However, some scholars argue that corporate carbon disclosure may increase unnecessary costs and have a detrimental effect on enterprise value [8]. The divergence in research findings could be attributed to industry differences. High-pollution industries typically have higher carbon emissions, and these companies may face significant pressure in carbon emission management. While disclosing carbon information can help demonstrate a company’s efforts in environmental governance, it may also reveal deficiencies in areas such as emission reduction technologies or pollution control facilities. This, in turn, could attract negative attention from external regulatory bodies and the public, potentially leading to adverse effects on enterprise value in the short term.
In addition, some scholars suggest that the relationship between the quality of carbon information disclosure and enterprise value may be U-shaped [9]. Specifically, in the early stages of carbon disclosure, companies may need to invest substantial financial resources to disclose environmental governance-related information. These investments could consume corporate funds and potentially have an adverse impact on short-term financial performance and value. However, over time, stakeholders gradually form perceptions and evaluations of a company’s carbon information disclosure quality. By providing transparent carbon disclosures, firms can enhance their market reputation and social image, thereby driving the growth of enterprise value. Therefore, the effects of carbon disclosure may exhibit a lag, where the initial investments and disclosure costs take time to translate into market returns. From the broader perspective of corporate development, actively adopting low-carbon environmental principles and improving the quality of carbon information disclosure contributes to the long-term sustainable development of the company.
This study also has some limitations. In the heterogeneity analysis, we only considered differences in ownership structure, industry, and region, without exploring the underlying core factors behind these differences, such as the impact of environmental regulations. Additionally, the relationship between carbon information disclosure quality and enterprise value may be influenced by other pathways. In future research, we will focus on addressing these limitations and further explore the relationship between carbon information disclosure quality and enterprise value.

6. Conclusions

This study investigates the quality of carbon information disclosure among Chinese listed companies in recent years, exploring its relationship with enterprise value and the mediating role of green innovation.
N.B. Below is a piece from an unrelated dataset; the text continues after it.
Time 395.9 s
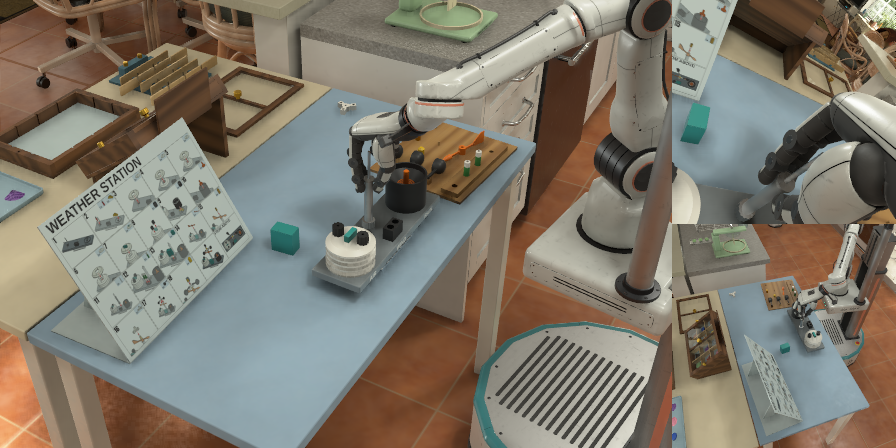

The findings indicate that high-quality carbon information disclosure significantly enhances enterprise value, with green innovation serving as a partial mediator in this process. Further analysis reveals that the positive impact of carbon information disclosure on enterprise value is more pronounced in firms from non-high-pollution industries, non-state-owned enterprises, and those located in the Eastern region. Building on these results, the study offers recommendations for optimizing future carbon information disclosure policies, fostering corporate innovation, and supporting China’s low-carbon economic transformation.
(1)
Carbon information disclosure policies should be continuously optimized and improved. Currently, China’s carbon information disclosure policies lack mandatory disclosure items and heavily rely on voluntary disclosure, which has led to insufficient motivation among companies to fully disclose carbon information. Therefore, in the context of carbon peak and carbon neutrality, China should introduce more mandatory disclosure requirements for carbon information, alongside appropriate incentive measures to encourage companies to actively disclose carbon information. Additionally, penalties should be imposed on companies that fail to disclose carbon information effectively. This will help increase corporate enthusiasm for carbon information disclosure.
(2)
The government should encourage green investment and innovation through subsidies and other preferential policies, to fully leverage the direct and indirect effects of carbon information disclosure quality on enterprise value. Simultaneously, the government and media should intensify efforts to raise public and investor awareness of corporate low-carbon environmental practices, ensuring that companies with positive carbon information disclosure performance receive favorable responses and greater returns in the capital markets.
(3)
The regulation of carbon information disclosure in high-pollution industries should be strengthened. High-pollution industries are inherently characterized by high emissions and energy consumption, and improving carbon information disclosure often requires more investment in funds, technologies, and other resources, which may compete with other operational needs. This leads to low willingness to disclose carbon information. Therefore, it is essential to improve relevant systems and promote the formation of unified carbon information disclosure standards for high-pollution industries. Furthermore, stronger oversight of high-pollution enterprises is necessary to ensure that they actively disclose carbon information.
(4)
State-owned enterprises should prioritize carbon information disclosure from an economic value perspective. State-owned enterprises should disclose carbon information not only to respond to national policy calls but also to enhance their enterprise value. Managers should prioritize low-carbon environmental issues, set clear strategic goals for carbon information disclosure, optimize efficient carbon management systems, accurately disclose carbon information, and increase green innovation and competitiveness, thereby enhancing enterprise value and achieving sustainable development.

Author Contributions

Conceptualization, L.H. and X.J.; Methodology, L.H. and X.J.; Software, X.J.; Formal Analysis, L.H. and X.J.; Resources, T.N.; Data Curation, W.O.; Writing—Original Draft Preparation, X.J.; Writing—Review and Editing, L.H.; Supervision, L.H. All authors have read and agreed to the published version of the manuscript.

Funding

This work was supported by the Key Research Base Project of the Shaanxi Provincial Department of Education (17JZ058).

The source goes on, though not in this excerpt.